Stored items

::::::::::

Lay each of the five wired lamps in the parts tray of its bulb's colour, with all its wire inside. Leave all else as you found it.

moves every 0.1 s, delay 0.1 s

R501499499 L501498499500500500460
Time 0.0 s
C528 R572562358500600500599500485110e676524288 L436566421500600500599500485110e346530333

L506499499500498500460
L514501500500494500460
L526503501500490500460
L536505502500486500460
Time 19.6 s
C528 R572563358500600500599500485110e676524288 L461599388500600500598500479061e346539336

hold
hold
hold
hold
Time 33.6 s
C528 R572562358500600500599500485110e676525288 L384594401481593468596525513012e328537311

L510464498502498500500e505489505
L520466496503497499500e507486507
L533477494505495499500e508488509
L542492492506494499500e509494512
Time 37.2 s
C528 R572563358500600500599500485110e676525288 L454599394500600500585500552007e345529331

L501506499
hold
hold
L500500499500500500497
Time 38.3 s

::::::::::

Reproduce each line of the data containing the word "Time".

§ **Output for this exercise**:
Time 0.0 s
Time 19.6 s
Time 33.6 s
Time 37.2 s
Time 38.3 s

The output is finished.